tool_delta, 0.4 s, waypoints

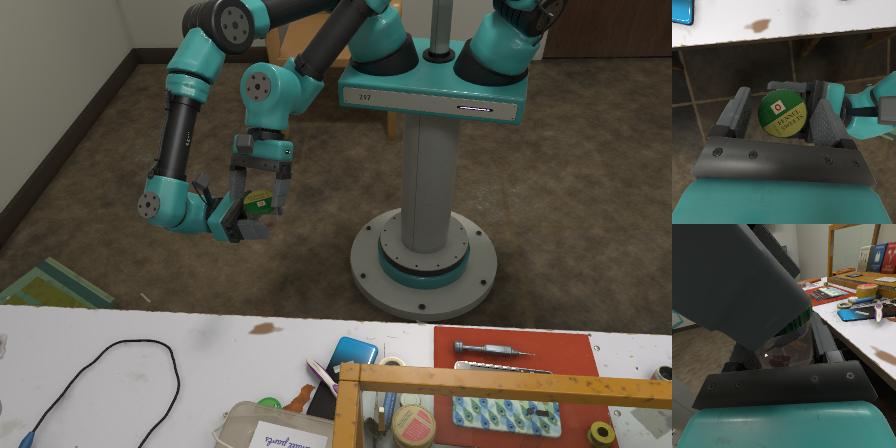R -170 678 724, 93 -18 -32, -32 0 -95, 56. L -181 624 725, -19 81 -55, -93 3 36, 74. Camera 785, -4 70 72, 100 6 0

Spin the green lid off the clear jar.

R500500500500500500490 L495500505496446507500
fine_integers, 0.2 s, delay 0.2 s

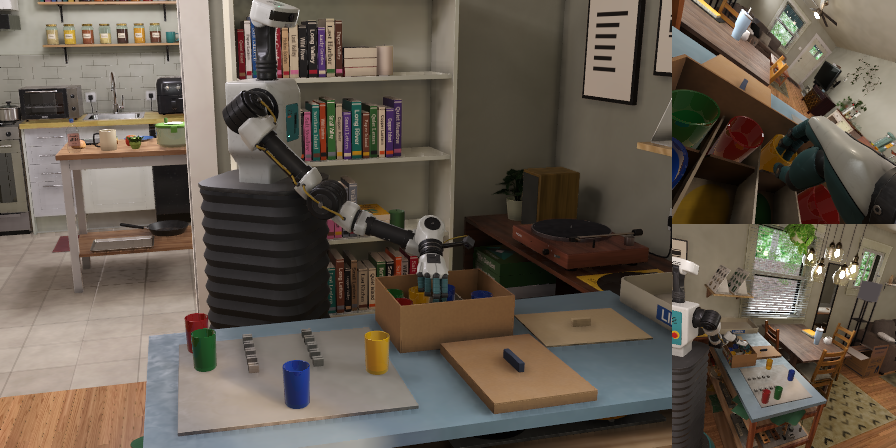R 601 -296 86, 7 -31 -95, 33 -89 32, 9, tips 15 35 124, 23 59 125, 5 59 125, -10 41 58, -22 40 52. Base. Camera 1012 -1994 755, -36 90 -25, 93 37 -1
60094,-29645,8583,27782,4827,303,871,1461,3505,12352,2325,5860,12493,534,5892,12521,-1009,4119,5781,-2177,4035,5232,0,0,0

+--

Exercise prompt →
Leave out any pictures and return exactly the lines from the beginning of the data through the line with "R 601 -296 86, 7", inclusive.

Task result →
tool_delta, 0.4 s, waypoints

R -170 678 724, 93 -18 -32, -32 0 -95, 56. L -181 624 725, -19 81 -55, -93 3 36, 74. Camera 785, -4 70 72, 100 6 0

Spin the green lid off the clear jar.

R500500500500500500490 L495500505496446507500
fine_integers, 0.2 s, delay 0.2 s

R 601 -296 86, 7 -31 -95, 33 -89 32, 9, tips 15 35 124, 23 59 125, 5 59 125, -10 41 58, -22 40 52. Base. Camera 1012 -1994 755, -36 90 -25, 93 37 -1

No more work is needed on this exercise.